三 本件の講が在日華僑間の講であることは弁論の全趣旨によって認められるところ、本件の講についても、右二においてみた諸特徴と異るものを認めるべき証拠はなく、これに右一にみたところをあわせ考えると、本件の講の法的性質は、親が自己の事業として自己の責任で運営するいわゆる非組合的講の一種で、親と各子の間の消費貸借に近似する契約関係の集合によって成り立っているものであって、子相互の間には何ら直接の法律関係はないというべきであり、もとより運営において多数決の原則が行われているわけではなく、そもそも構成員の変更などという観念を容れる余地もないのであって、凡そ団体としての組織の実体及び規約(明文にせよ不文にせよ)を備えているものとは到底いえない。
これによってみれば、本件の講が権利能力のない社団ということはできないから、権利能力なき社団であることを前提とし、これに代位する控訴人の主位的請求は、すでにその前提を缺き、本件の講に当事者適格がないから却下するのほかなく、また第二次請求は次に述べる理由により、更に第三次請求は未落札者と落札者との間には掛金をめぐってにせよ直接の法律関係、端的に控訴人主張の消費貸借関係は存在しないから、所詮排斥を免れない。
そこで、第二次請求についてであるが、叙上の本件の講の実体及び法的性質からすれば、会頭金はもとより掛金もまた子の親に対する貸金類似のものであり、親は親固有の権限と責任に基づいて、これらをすべての子から収受した上、落札者に対し落札金として返還ないし配分をすべきものであるから、親の事由によって講が開催されず、満会に至らずして終止した場合、たとい未落札者に既払の会頭金及び掛金につき返還ないし配分をうけられぬ事態が生じ、既落札者に掛戻金の未払という事態が生じたとしても、直ちにこれを前者の損失は即ち後者の利得としてその間に因果関係を認めることはできない。蓋し、そこには右にみた親固有の権限と責任ある行為の不作為が不可避的に介在するからである。

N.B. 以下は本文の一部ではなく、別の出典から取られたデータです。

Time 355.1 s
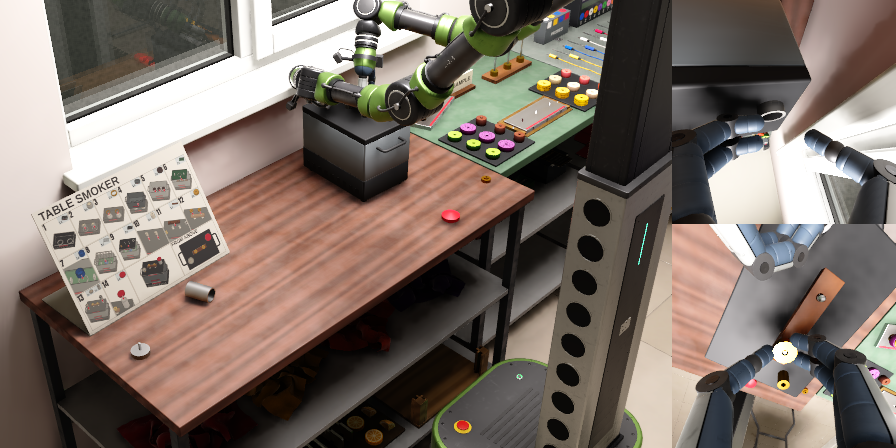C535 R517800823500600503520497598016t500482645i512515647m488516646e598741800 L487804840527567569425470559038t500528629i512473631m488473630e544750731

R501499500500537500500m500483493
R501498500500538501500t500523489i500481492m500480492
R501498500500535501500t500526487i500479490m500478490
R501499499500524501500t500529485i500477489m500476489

のみならず、さきにみたところよりして、どんな名目であれ、子が子に対して請求延いては訴求するが如きことは、在日華僑間の講においては、戦前はもとより戦後も一貫して許されないとしてきたことが容易に看取されるのであって、これを当該社会における慣習としてその法的規範性を肯認するのも、あながち不当とはいえない。
従って、控訴人の第二次請求は、本件の講についての右のような実態をふまえた法的性質からしても、また慣習法からしても、これを認めるに由なきものといわなければならない。